Once upon a time, this type of play would get under the Oilers’ skin and result in retaliatory penalties. Yet, with a few hard-knock lessons handed down to them in the past few seasons, it seems like the team is as determined as ever to cut the extracurriculars and focus on getting revenge on the scoreboard.

Ryan Nugent-Hopkins, the longest-tenured player on this Oilers team, had to keep his emotions in check with Kings defender Vladislav Gavrikov, who punched him in the face early in the game. The easy reaction would be to punch back, but the veteran Nugen-Hopkins took his licks and wound up scoring later in the game.

“It’s going to be physical, the emotions are high, and there’s probably going to be some stuff after the whistle,” Nugent-Hopkins told reporters this morning. “I think it’s important to stay poised out there and not retaliate and just play through the whistles and let the other stuff just kind of happen.”

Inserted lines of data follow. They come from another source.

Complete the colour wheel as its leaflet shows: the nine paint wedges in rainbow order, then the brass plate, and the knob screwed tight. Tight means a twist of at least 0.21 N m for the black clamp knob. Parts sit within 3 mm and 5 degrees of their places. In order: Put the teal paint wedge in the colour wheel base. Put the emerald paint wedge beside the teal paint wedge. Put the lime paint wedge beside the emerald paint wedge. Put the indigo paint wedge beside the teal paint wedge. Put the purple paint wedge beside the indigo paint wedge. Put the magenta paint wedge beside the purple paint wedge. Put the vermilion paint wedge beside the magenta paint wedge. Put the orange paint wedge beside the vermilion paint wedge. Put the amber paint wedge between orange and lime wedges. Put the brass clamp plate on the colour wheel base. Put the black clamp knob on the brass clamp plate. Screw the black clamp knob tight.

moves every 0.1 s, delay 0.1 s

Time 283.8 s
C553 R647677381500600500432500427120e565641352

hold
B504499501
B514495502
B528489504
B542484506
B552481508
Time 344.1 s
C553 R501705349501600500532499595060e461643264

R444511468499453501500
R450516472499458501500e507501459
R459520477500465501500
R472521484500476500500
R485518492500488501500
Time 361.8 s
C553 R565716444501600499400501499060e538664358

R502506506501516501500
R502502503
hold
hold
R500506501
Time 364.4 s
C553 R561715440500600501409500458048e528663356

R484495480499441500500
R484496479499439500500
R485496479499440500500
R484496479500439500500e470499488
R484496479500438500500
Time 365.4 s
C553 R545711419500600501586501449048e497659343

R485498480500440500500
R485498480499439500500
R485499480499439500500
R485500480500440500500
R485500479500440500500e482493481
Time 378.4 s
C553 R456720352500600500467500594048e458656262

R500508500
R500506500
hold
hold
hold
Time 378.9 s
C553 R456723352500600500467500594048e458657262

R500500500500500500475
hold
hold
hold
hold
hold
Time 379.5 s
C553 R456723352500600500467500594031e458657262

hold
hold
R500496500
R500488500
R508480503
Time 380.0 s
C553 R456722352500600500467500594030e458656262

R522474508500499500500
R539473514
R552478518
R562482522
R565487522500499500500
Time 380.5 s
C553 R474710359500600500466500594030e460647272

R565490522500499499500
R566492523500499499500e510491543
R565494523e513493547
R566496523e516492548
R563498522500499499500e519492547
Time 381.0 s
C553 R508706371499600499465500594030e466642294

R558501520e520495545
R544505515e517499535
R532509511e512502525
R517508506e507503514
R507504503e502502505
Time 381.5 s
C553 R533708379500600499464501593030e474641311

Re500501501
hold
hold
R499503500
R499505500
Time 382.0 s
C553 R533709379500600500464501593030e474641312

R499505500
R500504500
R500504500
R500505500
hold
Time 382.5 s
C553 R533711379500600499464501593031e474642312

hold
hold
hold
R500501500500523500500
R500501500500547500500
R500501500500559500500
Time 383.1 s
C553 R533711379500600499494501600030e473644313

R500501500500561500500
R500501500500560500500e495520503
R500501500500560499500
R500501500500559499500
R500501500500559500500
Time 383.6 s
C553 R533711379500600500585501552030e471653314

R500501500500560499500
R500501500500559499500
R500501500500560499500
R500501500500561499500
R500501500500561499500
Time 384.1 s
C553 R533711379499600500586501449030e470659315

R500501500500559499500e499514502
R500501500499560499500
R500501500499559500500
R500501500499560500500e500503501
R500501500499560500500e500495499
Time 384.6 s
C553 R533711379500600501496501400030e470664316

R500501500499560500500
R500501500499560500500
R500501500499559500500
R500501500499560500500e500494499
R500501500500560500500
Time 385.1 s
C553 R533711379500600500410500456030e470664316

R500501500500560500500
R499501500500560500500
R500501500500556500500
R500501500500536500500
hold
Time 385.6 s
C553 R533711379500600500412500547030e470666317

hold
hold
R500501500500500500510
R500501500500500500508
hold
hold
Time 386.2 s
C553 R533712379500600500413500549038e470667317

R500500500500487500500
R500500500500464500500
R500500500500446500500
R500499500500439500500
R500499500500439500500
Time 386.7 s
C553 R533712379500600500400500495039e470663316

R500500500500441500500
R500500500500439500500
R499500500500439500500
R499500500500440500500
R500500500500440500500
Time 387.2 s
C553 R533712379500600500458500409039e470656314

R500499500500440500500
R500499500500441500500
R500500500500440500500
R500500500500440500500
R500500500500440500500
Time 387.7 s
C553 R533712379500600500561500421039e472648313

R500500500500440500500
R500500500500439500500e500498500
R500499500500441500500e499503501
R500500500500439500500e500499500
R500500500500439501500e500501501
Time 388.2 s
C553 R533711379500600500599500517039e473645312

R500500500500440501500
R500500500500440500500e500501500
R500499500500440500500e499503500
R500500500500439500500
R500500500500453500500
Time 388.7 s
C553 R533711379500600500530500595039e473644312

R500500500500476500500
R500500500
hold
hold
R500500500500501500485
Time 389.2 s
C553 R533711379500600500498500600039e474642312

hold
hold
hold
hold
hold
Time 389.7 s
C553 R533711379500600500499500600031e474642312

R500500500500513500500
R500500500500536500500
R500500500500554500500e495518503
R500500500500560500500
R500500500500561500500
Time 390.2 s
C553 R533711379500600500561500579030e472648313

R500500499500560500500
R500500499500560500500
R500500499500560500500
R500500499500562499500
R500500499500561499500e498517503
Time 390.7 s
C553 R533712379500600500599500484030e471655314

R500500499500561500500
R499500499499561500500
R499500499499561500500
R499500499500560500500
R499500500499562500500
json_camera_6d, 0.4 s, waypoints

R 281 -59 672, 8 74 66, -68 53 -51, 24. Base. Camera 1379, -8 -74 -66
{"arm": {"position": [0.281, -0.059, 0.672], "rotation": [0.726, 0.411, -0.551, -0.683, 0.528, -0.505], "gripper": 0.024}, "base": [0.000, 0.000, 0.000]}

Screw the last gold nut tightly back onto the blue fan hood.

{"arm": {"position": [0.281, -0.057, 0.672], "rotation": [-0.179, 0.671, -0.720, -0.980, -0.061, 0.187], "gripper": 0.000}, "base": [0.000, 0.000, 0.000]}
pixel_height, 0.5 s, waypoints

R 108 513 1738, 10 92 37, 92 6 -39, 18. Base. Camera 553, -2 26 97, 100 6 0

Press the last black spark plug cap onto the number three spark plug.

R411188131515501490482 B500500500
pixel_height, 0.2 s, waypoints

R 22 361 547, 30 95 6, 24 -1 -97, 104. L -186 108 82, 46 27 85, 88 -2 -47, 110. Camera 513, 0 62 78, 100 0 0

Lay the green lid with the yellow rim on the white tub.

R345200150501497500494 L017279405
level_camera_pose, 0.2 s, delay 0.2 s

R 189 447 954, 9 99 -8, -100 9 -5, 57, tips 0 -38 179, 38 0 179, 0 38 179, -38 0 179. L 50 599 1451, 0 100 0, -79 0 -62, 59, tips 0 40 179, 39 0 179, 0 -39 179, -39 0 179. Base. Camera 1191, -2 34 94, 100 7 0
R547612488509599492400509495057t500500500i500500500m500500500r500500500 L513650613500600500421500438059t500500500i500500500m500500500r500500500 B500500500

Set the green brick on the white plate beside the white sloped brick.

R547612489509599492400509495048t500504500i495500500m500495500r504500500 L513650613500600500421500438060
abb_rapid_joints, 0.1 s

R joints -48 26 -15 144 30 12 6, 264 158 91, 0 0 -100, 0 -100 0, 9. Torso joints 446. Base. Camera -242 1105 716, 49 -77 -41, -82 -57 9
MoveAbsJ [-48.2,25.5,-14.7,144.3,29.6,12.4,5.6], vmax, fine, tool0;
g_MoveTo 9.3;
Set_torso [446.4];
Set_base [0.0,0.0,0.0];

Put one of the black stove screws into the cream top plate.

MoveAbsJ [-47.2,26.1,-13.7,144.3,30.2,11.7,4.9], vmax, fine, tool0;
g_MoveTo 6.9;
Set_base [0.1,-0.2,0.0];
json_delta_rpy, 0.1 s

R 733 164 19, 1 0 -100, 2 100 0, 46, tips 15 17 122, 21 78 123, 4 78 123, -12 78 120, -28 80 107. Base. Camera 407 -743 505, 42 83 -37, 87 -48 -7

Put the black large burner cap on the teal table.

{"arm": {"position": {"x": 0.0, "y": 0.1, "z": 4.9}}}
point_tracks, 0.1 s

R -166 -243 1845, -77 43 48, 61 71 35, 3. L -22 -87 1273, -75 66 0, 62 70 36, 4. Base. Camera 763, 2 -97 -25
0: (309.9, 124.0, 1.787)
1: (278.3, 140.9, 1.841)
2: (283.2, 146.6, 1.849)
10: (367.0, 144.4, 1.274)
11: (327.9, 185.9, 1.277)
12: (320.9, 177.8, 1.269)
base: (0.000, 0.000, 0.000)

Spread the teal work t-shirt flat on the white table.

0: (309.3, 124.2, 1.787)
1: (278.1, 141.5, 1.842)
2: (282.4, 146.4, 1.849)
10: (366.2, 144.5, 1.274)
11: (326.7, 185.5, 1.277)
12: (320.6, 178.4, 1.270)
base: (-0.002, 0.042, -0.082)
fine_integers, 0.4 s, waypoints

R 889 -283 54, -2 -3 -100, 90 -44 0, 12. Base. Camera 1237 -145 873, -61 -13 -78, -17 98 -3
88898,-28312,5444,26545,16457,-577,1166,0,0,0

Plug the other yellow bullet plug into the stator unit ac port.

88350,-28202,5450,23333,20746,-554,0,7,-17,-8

Oilers head coach Kris Knoblauch also noticed his team’s discipline. Playoff hockey is full of emotion, and keeping those in check to focus on the larger goal is difficult. He was happy with how his team set the tone.

“It’s not necessarily easy to do,” Knoblauch said. “You get punched in the face and sometimes the referees feel it’s enough to call a penalty, sometimes it’s not… You just have to take them, and sometimes, you get rewarded with the power play.

“I liked our guy’s response and we want to be sticking up for each other, we want to have that pack mentality, but it’s really important that we’re not the ones taking that extra penalty.”

There is no doubt that the Kings will continue to poke and prod at the Oilers as the series continues. Keeping those retaliations in check will only get more difficult, but if the team can continue to succeed on the scoreboard, it could get easier.